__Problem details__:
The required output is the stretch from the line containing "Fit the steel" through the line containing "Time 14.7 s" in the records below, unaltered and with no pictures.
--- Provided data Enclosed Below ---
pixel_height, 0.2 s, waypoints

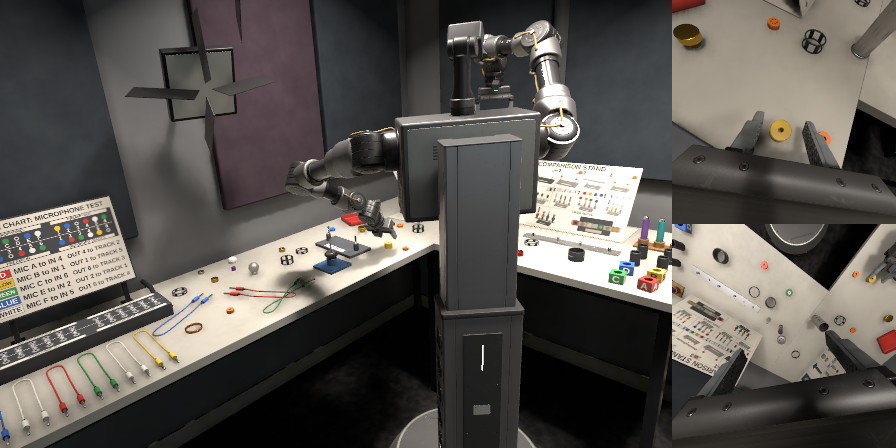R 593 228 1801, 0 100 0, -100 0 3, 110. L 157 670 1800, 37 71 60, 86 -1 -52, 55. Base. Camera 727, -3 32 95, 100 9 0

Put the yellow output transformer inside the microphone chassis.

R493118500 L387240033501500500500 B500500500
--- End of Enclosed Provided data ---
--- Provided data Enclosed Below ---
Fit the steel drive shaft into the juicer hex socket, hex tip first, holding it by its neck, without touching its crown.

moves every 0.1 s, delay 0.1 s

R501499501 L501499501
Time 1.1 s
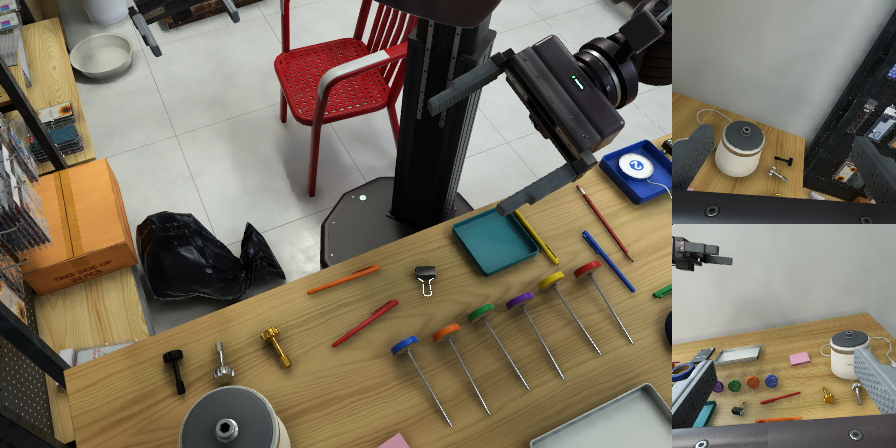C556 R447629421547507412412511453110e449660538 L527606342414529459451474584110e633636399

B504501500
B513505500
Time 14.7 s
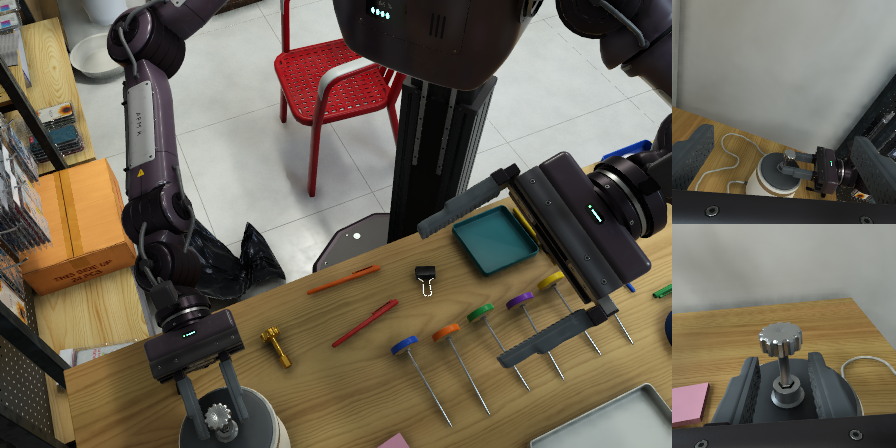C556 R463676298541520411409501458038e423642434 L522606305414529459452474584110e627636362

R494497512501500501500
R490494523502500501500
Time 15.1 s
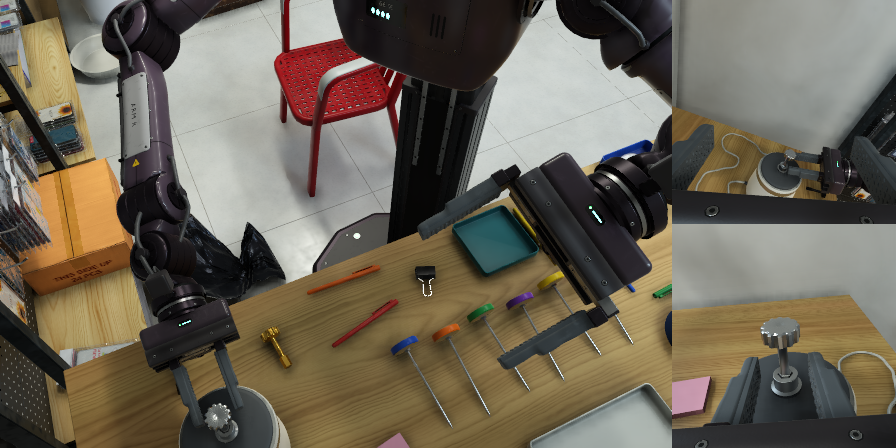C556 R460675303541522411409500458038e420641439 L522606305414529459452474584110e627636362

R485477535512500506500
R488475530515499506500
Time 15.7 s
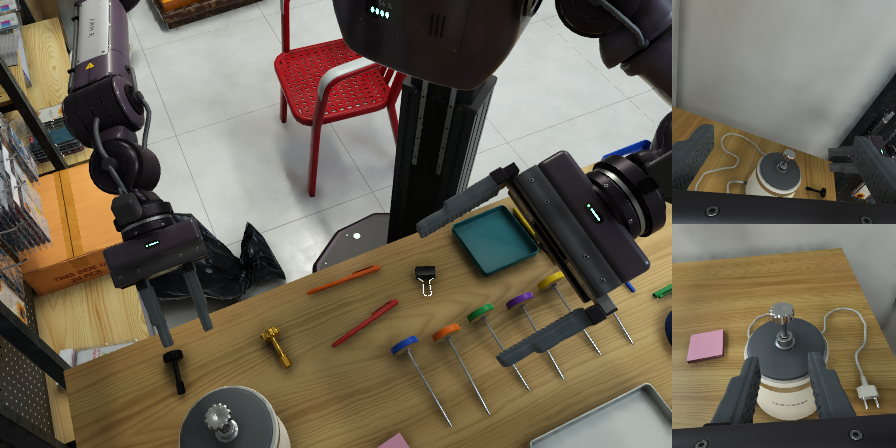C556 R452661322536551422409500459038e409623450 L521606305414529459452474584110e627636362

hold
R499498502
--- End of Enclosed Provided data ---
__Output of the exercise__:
Fit the steel drive shaft into the juicer hex socket, hex tip first, holding it by its neck, without touching its crown.

moves every 0.1 s, delay 0.1 s

R501499501 L501499501
Time 1.1 s
C556 R447629421547507412412511453110e449660538 L527606342414529459451474584110e633636399

B504501500
B513505500
Time 14.7 s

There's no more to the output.